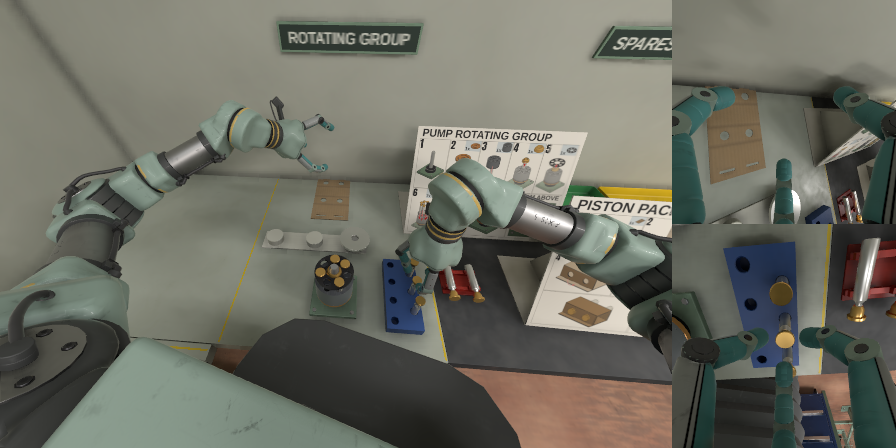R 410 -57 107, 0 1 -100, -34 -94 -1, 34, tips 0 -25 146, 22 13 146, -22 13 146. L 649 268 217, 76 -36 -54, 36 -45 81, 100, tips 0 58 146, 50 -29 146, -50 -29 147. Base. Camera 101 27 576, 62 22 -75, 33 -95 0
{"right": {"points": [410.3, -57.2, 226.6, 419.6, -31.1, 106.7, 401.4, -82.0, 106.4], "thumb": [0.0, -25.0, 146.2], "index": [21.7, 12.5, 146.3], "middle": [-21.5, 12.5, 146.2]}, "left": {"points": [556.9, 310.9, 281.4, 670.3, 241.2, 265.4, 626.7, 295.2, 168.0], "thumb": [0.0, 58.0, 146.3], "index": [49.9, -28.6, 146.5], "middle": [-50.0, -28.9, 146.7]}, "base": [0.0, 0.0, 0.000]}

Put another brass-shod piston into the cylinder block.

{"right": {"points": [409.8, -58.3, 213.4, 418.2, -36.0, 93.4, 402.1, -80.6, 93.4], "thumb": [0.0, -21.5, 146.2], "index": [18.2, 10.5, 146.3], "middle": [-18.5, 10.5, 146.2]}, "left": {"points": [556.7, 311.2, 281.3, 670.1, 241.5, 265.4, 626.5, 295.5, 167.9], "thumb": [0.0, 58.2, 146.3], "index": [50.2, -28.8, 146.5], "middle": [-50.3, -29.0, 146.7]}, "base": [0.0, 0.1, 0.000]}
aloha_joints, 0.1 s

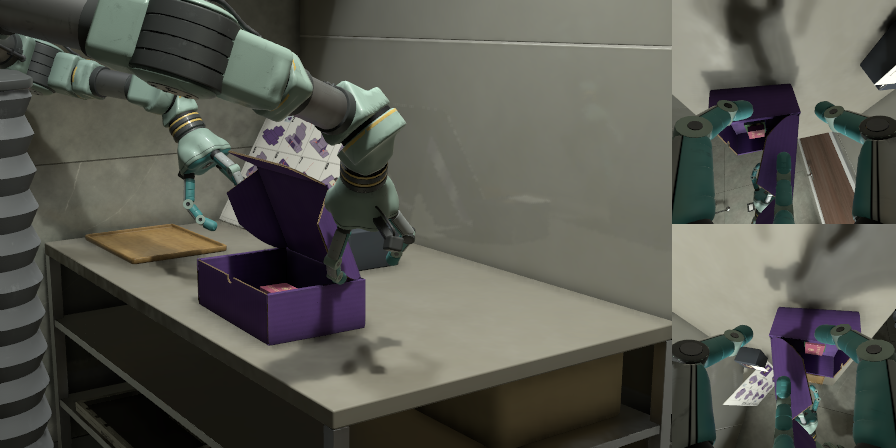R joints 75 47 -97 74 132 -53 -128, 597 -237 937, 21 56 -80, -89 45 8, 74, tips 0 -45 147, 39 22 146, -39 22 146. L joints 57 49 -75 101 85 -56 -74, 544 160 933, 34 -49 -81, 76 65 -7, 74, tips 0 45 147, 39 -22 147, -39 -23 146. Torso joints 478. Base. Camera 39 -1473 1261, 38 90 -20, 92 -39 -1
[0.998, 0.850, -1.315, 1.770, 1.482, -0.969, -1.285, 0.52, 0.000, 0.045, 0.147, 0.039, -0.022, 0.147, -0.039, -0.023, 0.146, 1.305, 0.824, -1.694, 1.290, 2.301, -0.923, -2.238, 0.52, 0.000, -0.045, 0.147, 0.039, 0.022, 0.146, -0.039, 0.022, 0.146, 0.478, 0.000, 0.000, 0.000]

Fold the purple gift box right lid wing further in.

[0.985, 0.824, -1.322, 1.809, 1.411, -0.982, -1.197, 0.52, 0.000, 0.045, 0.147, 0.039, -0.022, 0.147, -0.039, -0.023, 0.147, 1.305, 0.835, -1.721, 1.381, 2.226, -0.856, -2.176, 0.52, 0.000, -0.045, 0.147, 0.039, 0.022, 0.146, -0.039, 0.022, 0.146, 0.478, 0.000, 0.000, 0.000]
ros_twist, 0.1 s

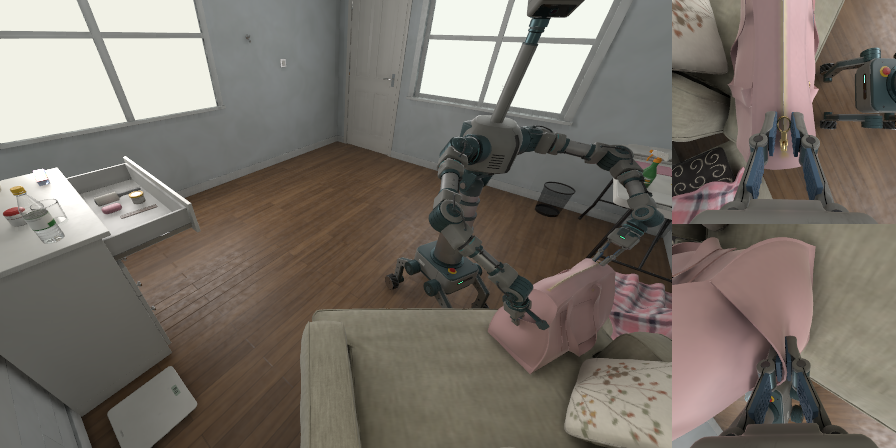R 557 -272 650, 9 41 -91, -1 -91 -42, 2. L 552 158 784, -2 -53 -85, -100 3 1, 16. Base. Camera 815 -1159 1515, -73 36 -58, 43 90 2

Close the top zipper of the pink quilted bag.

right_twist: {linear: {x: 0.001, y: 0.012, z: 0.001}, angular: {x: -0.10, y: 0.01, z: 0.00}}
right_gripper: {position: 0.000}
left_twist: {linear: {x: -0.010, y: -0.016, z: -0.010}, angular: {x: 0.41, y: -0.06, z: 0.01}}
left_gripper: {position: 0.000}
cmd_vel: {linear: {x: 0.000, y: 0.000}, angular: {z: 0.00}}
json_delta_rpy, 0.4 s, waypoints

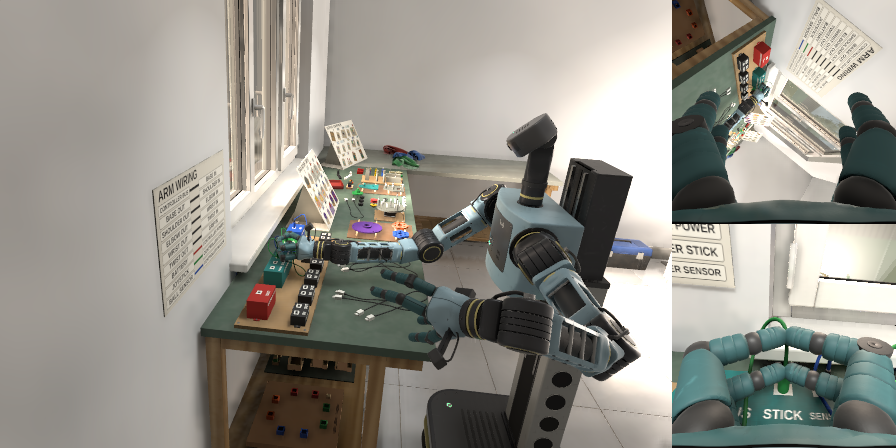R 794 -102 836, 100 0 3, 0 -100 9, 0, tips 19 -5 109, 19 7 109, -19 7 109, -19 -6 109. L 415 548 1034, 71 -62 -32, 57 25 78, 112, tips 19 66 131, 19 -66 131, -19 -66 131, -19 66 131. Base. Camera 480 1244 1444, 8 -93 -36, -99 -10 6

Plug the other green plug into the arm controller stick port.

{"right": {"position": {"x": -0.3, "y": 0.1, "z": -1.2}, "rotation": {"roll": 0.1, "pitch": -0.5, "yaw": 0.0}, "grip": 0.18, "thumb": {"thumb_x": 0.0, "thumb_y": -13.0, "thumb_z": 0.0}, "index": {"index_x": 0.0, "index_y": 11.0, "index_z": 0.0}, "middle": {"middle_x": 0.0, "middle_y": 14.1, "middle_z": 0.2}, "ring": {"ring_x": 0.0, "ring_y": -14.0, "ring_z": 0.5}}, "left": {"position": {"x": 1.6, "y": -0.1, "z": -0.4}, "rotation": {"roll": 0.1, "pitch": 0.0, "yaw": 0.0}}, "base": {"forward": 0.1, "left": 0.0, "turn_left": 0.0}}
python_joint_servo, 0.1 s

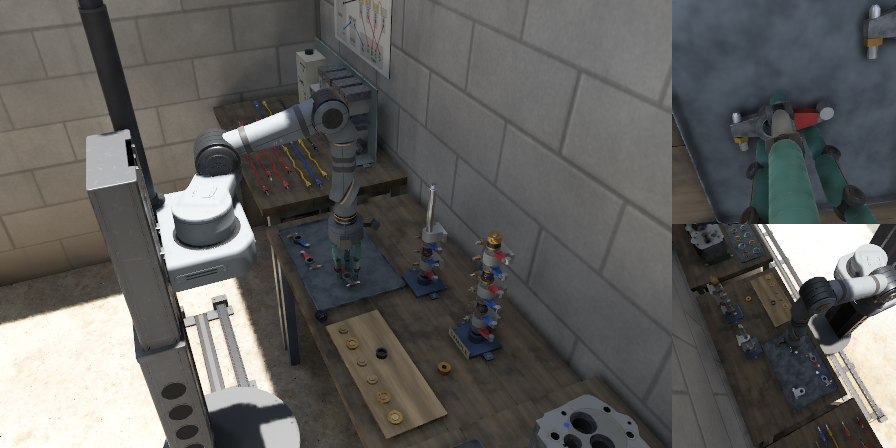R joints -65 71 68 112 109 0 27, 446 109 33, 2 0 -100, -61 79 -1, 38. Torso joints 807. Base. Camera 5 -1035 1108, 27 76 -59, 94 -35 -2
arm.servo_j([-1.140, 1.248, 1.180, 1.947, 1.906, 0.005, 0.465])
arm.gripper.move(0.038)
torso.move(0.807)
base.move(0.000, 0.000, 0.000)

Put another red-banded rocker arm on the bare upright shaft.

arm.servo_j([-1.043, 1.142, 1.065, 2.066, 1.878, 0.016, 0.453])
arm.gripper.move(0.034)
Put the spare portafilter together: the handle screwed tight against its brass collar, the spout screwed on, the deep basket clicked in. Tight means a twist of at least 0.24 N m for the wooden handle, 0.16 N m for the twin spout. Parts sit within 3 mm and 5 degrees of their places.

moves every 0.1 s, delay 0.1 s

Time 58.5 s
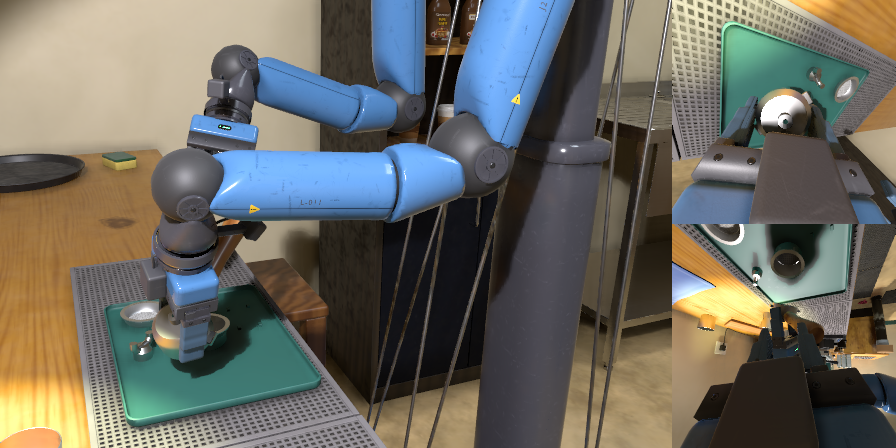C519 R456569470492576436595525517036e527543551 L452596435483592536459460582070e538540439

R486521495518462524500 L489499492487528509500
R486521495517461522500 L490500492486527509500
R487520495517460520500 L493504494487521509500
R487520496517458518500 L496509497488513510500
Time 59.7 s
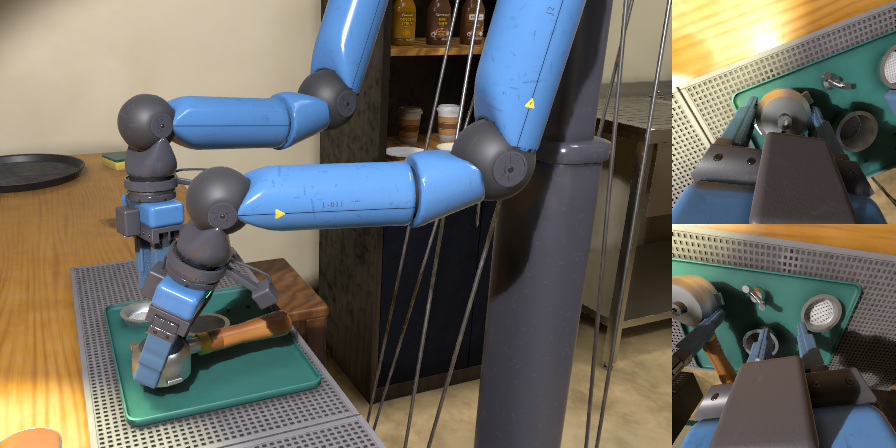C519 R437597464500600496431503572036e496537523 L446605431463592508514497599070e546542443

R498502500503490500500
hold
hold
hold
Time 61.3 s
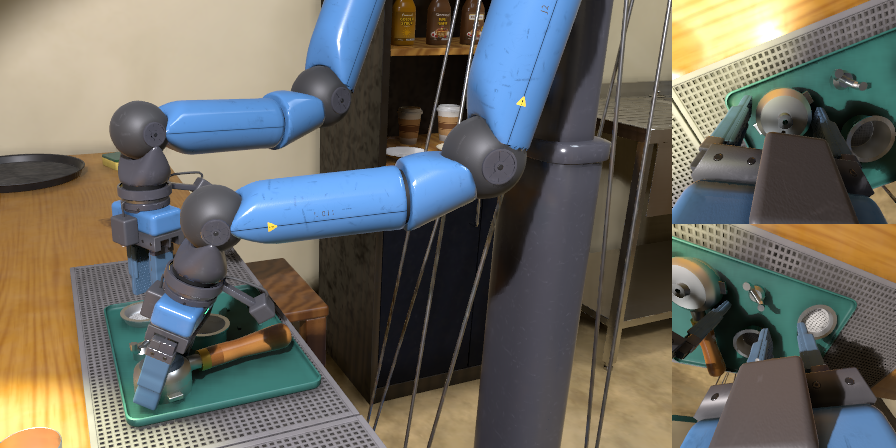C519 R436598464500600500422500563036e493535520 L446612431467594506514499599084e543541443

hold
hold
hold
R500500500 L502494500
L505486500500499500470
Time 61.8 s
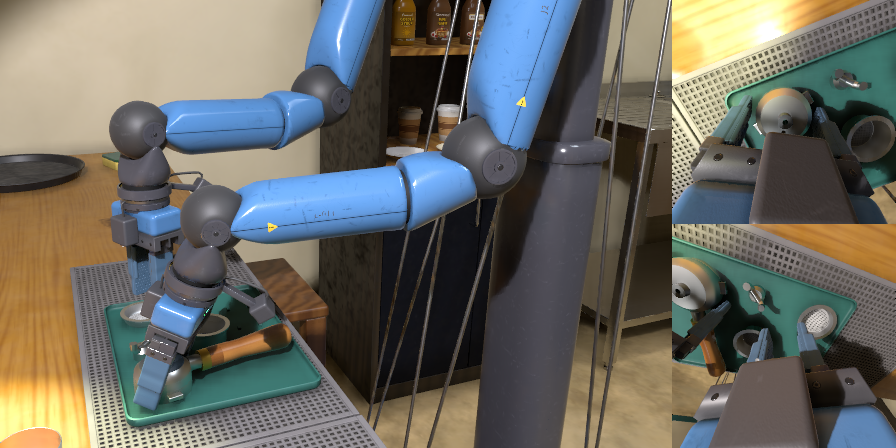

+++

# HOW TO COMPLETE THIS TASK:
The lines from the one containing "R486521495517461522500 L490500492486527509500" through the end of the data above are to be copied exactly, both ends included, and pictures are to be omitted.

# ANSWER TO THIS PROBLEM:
R486521495517461522500 L490500492486527509500
R487520495517460520500 L493504494487521509500
R487520496517458518500 L496509497488513510500
Time 59.7 s
C519 R437597464500600496431503572036e496537523 L446605431463592508514497599070e546542443

R498502500503490500500
hold
hold
hold
Time 61.3 s
C519 R436598464500600500422500563036e493535520 L446612431467594506514499599084e543541443

hold
hold
hold
R500500500 L502494500
L505486500500499500470
Time 61.8 s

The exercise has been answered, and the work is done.